И, глянув на собственный окурок, качает головой.

— Меня нашел исполнитель нотариальной конторы. Старикан, оказалось, уже месяц как умер. Но не похоронен. В морге лежал, в заморозке. Я сперва думала вообще не заниматься старым хреном, но потом…

Она вздыхает.

— Пришлось ехать домой. Ну, к нему домой, в смысле. Он так и жил в той двушке на Аспюдден, пока не умер. Там все было как раньше. Ну, почти, разве что обои переклеили где-то в семидесятых. Но мебель вся та же, старый хлам серо-буро-малиновый. Только на столе кругов от стаканов прибавилось. И прожженных пятен. Повсюду окурки, в раковине, в унитазе, в ванне, на полу в передней. Ну, и пустые бутылки, везде. В стенном шкафу, под кухонным столом, в углу большой комнаты, в спальне под кроватью. Если сдать, можно было все долги за квартиру заплатить. Но нет, это не для него. Это пусть буржуи занимаются такой мелочевкой. Он был выше этого. Намного выше.

Она глубоко затягивается, глядя куда-то вдаль, поджав верхнюю губу.

— А простыня… Совершенно серая, в таких странных черных точечках. Как вши. Но это были не вши. Что-то черное и липкое. Снюс, может…

Я вижу, как она стоит в маленькой коричневой комнате, уставившись на кучу белья на полу. Красное ватное одеяло. Подушка в полосатой наволочке. Грязная простыня. Жалюзи опущены, но солнце все равно пробивается сквозь щели, рисуя полосы на полу. Венок черных подпалин в деревянном изголовье кровати. Но на Сисселе белые брюки. У нее по золотому кольцу на каждом пальце. Волосы блестят. Она не шевелится.

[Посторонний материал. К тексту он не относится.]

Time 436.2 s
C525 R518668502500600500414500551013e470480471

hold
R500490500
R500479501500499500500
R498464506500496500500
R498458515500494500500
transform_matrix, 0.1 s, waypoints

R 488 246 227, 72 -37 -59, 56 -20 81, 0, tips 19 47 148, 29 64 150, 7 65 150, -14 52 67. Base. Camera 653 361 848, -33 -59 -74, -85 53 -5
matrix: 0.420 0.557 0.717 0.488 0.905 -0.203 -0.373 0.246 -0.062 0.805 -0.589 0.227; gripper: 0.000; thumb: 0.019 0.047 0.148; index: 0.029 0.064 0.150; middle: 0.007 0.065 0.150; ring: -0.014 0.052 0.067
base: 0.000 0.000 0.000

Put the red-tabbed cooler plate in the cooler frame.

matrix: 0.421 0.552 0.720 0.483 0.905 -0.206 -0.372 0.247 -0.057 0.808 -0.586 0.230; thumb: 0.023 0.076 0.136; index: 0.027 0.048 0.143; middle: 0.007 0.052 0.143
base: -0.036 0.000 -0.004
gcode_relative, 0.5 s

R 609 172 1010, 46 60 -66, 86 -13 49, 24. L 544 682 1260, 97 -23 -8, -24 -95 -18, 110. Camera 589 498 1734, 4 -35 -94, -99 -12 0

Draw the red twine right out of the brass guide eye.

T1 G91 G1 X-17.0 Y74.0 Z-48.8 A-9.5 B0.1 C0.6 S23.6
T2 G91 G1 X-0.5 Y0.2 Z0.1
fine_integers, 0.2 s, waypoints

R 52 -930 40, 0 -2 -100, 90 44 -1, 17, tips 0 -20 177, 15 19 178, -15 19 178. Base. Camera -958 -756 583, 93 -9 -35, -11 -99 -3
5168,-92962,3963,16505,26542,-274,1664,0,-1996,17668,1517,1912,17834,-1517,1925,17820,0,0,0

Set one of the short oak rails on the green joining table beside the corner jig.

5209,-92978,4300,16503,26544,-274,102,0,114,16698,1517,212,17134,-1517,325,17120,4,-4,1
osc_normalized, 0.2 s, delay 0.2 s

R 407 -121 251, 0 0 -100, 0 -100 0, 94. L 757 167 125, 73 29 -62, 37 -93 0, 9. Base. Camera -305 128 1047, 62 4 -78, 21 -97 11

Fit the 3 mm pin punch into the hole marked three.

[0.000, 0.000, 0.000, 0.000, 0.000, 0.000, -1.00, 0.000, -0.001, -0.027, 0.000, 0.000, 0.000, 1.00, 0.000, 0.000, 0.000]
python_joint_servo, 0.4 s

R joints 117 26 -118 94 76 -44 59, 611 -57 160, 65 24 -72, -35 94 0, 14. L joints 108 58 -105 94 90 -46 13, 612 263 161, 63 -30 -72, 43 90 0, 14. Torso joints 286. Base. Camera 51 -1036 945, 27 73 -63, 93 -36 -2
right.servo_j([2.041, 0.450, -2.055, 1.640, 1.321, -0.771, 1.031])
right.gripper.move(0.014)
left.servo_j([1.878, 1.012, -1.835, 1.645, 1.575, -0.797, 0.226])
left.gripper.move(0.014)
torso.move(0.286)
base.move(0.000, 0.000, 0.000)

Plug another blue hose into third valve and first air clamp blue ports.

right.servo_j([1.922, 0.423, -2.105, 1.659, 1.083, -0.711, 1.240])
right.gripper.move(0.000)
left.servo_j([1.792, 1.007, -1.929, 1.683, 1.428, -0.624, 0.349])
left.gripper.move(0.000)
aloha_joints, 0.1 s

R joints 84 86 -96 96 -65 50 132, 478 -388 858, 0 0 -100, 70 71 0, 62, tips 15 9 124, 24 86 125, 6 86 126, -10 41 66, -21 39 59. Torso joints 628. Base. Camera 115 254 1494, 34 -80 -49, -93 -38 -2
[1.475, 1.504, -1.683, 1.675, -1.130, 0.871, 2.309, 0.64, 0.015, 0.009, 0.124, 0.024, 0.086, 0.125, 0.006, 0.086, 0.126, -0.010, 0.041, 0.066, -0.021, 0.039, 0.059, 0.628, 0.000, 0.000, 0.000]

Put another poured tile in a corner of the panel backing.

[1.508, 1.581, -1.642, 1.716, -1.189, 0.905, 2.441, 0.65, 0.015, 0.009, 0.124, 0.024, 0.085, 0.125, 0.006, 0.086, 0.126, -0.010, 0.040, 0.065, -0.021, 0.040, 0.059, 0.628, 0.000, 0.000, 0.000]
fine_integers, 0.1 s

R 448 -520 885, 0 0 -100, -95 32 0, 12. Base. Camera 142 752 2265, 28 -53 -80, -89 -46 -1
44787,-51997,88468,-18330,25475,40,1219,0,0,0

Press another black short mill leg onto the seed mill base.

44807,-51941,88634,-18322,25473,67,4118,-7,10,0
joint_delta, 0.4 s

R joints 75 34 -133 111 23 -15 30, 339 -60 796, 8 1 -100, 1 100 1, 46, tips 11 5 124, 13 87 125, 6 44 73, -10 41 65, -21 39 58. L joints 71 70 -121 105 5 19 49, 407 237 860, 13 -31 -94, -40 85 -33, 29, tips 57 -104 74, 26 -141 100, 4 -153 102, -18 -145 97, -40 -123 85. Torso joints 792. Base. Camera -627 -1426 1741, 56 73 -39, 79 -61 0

Нет, шевельнулась. Она сидит, широко расставив ноги, у меня на кухне и жадно сосет сигарету.

— Я вызвала фирму, чтобы очистили квартиру и вывезли все на свалку. Я не взяла ничего — из этой квартиры я не хотела и полотенца. А потом я его похоронила. Просто чтобы назло. С пастором, псалмами и всей фигней. Он презирал религию и все церковное, опиум для народа и так далее… Так что я пригласила пастора и похоронила его по всем канонам шведской церкви.

Она взглядывает на меня.

— В начале августа. Ты была в Нью-Йорке.

Я киваю. Как же. Помню. Мы с ней не разговаривали тогда больше недели, а когда я все-таки позвонила, она отвечала односложно и резко.

— Только месть не получилась. Нас там было трое — я, пастор и органист. Кроме папашки, конечно. Но органист играл слишком уж красиво, и пастор говорил слишком хорошо, так что потом мне стало до того гадостно! Я сперва не поняла почему.

Она мгновение разглядывает окурок, потом встает, идет к раковине и гасит огонек под струей воды. На обратном пути приоткрывает окно. Делаю глубокий вдох. Ночной воздух свеж на вкус, как вода.

— Дело в прощении. В этой строчке из «Отче наш» — «и прости нам долги наши, как и мы прощаем должникам нашим». Я ночами лежала без сна и все думала. Вот как так можно — взять и простить? Не прощать вредно, это все знают, не то станешь озлобленной и желчной и рано умрешь. Так что прощать надо — хотя бы для собственного здоровья. Или из косметических соображений — чтобы не стать злобной грымзой, которую все терпеть не могут. Но вот как это делается? Как к этому приходят? Как возможно прощение, если нет Бога?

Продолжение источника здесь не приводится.